You might be stuck in a way of life which you follow automatically. Keep an eye on the big picture and make adjustments if you need to.
Don’t put all your eggs in one basket
It’s not a good idea to have one particular area of your life as your sole source of well-being.
If your sense of identity and your self-esteem depends exclusively on, say, your success at work, or earning a lot of money, or your role in your family, or being in good physical shape, or on one relationship, you are making yourself very vulnerable. If that situation changes, you may find yourself without other resources.
Aim for a balanced spread of areas of satisfaction.
Be consistent to your values
Ask yourself if you are taking care of the things that matter to you. You might feel you can’t give the time you want to your friends, or your children, or personal activities and projects that matter to you.

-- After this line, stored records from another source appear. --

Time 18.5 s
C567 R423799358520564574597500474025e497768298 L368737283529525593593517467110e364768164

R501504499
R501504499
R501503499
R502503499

However, you can honour these aspects of your life without spending hours doing so. But you need to let your actions reflect your values.
Any action, no matter how small, will shift the balance.
Don’t let things drift
Create some space to enable things to happen. Don’t schedule quality time, because quality is something that can’t be guaranteed, but schedule time to enable communication, time to take stock.
Life guru Dolly Parton tells us in her song 9 to 5 that we’ve got dreams that the boss-man can never take away. Listen to Dolly. Make the dreams happen.